Mandela, Young Vic review - baffling bio-musical | reviews, news & interviews
Mandela, Young Vic review - baffling bio-musical
Mandela, Young Vic review - baffling bio-musical
This new musical about the early life of Nelson Mandela is a mawkish misfire
As bio-musicals continue to have their heyday, it makes sense for the Young Vic to throw its hat in the ring and champion a work about the hugely influential Nelson Mandela. But this new musical about the South African anti-apartheid activist and statesman is such a baffling hodgepodge that it actually risks being a disservice to Mandela’s legacy.
Mandela covers the period in the eponymous figure’s life from his militant activities and subsequent imprisonment in the early 1960s to his release from prison in 1990. Perhaps because the piece is chiefly focused on Mandela’s imprisonment on Robben Island, it fails to convey a clear sense of either his many accomplishments or the true extent of his influence on others. Indeed, over the course of its two-hour run, Mandela never succeeds in presenting its central character as a distinctive individual. Michael Luwoye’s rigid and monochromatic rendering of the part doesn’t help, either.
Laiona Michelle’s plodding, cliché-ridden book skitters across a range of ill-defined characters and settings to portray an eclectic picture of South African resistance to apartheid. Greg Dean Borowsky and Shaun Borowsky’s prosaic lyrics make overexplicit the motivations guiding these figures, including Mandela’s close collaborators and his wife Winnie. Danielle Fiamanya (pictured below with ensemble) delivers a deeply felt performance in the latter role, singing several solo numbers with a conviction that flirts with sentimentality. Mandela’s daughters Zeni and Zindzi are brought to life in sympathetic, if slightly affected, performances by Nomfusi Ngonyama and Leanne Robinson, respectively.
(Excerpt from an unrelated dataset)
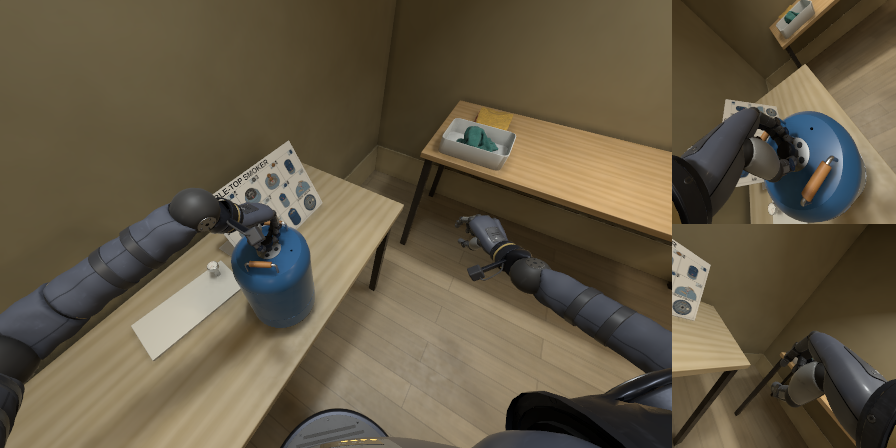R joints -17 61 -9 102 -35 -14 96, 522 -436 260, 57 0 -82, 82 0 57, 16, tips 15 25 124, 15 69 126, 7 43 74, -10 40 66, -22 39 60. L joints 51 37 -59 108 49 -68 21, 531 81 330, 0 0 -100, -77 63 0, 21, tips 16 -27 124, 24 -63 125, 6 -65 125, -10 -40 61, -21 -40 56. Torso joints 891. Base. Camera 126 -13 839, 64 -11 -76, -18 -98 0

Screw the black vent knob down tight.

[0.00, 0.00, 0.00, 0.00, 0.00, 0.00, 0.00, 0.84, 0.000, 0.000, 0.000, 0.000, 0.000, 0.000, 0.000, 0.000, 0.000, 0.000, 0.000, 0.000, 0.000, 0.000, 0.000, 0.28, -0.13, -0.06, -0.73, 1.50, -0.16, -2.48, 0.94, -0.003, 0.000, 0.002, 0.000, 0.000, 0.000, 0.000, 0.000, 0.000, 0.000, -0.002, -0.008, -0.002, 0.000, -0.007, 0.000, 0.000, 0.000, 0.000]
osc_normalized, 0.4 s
Schele Williams’s loose direction doesn’t do much to smooth over the work’s tonal and narrative jerkiness: not only do many scene transitions feel contrived, but the overall progression of the story becomes oddly difficult to follow. Even as Gregory Maqoma’s dynamic choreography, infused with the rhythms of African dance styles, animates a spirited ensemble in occasionally engaging ways, it falters in more intimate scenes. The show feels most at home when anonymous protesters and civilians express their demands for the end of racial segregation and oppression through the collective force of their bodies. Stomping their feet, raising their fists, and linking their arms, they offer, at times, moving images of solidarity.
But these fleeting moments of choreographic zest, supported by Jon Clark’s densely coloured lighting and Paul Gatehouse’s rousing sound design, are not enough to salvage this deeply puzzling piece. Virtually all is caricature here, and nothing that happens on stage lands with any real force. Take, for example, the nearly parodic figuration of white characters, which include Earl Carpenter’s hazy Prime Minister and Stewart Clarke’s Warden, with whom Mandela develops an unlikely—and unexplained—friendship in prison. By the time this latter figure has experienced a complete change of heart about Mandela, conveyed in an awkward song about his white guilt, we have learned nothing about him to make this reversal either credible or even remotely moving.
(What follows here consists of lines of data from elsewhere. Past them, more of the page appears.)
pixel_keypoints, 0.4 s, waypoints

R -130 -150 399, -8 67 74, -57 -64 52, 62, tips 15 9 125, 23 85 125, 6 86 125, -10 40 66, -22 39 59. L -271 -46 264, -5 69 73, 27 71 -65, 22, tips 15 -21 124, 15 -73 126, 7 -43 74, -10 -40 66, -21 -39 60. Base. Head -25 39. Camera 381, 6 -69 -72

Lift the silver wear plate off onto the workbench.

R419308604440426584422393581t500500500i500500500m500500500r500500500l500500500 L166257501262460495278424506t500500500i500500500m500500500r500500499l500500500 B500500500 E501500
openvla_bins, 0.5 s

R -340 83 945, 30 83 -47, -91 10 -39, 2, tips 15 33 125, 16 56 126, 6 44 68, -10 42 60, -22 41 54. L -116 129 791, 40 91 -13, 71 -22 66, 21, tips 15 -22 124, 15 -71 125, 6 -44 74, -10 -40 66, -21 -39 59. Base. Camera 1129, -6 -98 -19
At first glance, Hannah Beachler’s minimalist set, marked by its cracked-earth texture and some barbed wires, seems well-suited for this expansive piece that travels through thirty years and numerous locations. Much of the action, however, seems in need of more evocative scenic accompaniment, and the cast’s navigation of the playing space becomes increasingly erratic. With no real substance to be found in either the dialogue or the lyrics, the performances register as unmoored and inconsistent, especially when scenes of familial intimacy are abruptly juxtaposed with those that try to give some sense of the international reach of the anti-apartheid movement.
Mandela’s vibrant choral force aspires to combine with its often anthemic songs (musical direction by Sean Mayes) to present an upbeat portrayal of the historic struggle to end South African apartheid. Yet it all culminates in a mawkish misfire. Neither the titular man himself nor the movement he was associated with comes across with any sophistication. Instead, we get a troublingly two-dimensional sketch of an otherwise complex history, both collective and personal. This rich material surely deserved a more grounded and compelling treatment on stage.